When asked if he foresees supercomputers such a Watson ever actually replacing humans in certain situations, Kelly says: "There will be an explosion in machine-to-machine interactions, and I can see a Watson-like machine taking over decision-making in that type of non-critical situation where the risk level is reasonable. Where I do not see Watson or cognitive systems going is in replacing the final human judgment - that is a very difficult thing to do."
Kelly says an important factor is that so far, they have found no evidence to suggest computers are capable of being creative. "Humans have this ability that no matter how much data and experience we have, we can still create outside of our knowledge. While Watson has surprised us and we've thought 'How on earth did it know that?' we've always been able to trace it back to where it found the information, we've never found it being creative."
In healthcare, Kelly says Watson will never replace a doctor: "You will always want a doctor as a final decision-maker. But we will reach a point where, as a patient, you will demand that your doctor has access to a Watson because the amount of information that is out there is simply beyond what a human being can possibly know.
"We're not trying to replace humans; we're trying to bring a new set of tools to the party that will allow humans to be much more effective in this world of enormous data. As long as in those critical situations which require judgment and creativity, we have a human being involved, it will be just fine."
According to Kelly, the way healthcare and medical best protocols are produced in large medical institutions, currently involves a group of highly experienced doctors and experts sitting around a table and discussing and sharing different protocols and outcomes, and then deciding on best practice based on that.
"Think about having a very intelligent Watson at that table, as not only a resource to search massive amounts of data and statistical rankings of different protocols. But actually being able to say: 'You decided that this was the best protocol, but let me tell you why you would probably want to reconsider that.'
"It might actually be able to debate and present new information to decision-makers. That will have a profound impact on the role of IT in literally every industry."

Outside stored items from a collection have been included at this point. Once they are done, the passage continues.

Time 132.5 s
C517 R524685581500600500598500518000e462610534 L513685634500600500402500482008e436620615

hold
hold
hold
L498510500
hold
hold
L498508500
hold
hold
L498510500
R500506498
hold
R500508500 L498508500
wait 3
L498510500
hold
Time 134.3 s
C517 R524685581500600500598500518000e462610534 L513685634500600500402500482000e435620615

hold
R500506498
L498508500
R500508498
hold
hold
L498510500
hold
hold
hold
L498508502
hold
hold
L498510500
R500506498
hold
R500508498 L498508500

In terms of the next generation of cognitive computing and Watson 2.0, Kelly says IBM is doing some advanced research based on studies of the human brain.
"We're trying to understand the patterns within the brain. Neurons and synapses are not a clear network compared to the way we structure today's computers with 1s and 0s on a bunch of layers of capabilities.

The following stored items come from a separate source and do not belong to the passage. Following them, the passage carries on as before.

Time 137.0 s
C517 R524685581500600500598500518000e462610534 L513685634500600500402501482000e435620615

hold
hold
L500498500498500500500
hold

"We are trying to physically produce a new underlying structure for a computer system that will be truly cognitive. We will still be off by about three orders of magnitude in terms of the density of synapses and neurons in the human brain; we'll also still be off by about two orders of magnitude in terms of power consumption. But this will give us, literally by the end of this year, a new platform upon which to experiment in learning techniques and new architectures that are based on these massive networks rather than traditional computing architectures."
Kelly says so far the system is capable of recognising simple images, numbers and letters. "This is all with no programming - just pure learning. We think it is possible to build a very interesting architecture that will be more human-like and more biologically inspired than what we've built in the past with brute force.
"By the end of the year, we will have an extremely powerful chip and when it's all said and done we will put hundreds of these devices together into something like a box and hopefully we will have a device that will be a truly learning system and one that is the next step in the era of cognitive computing."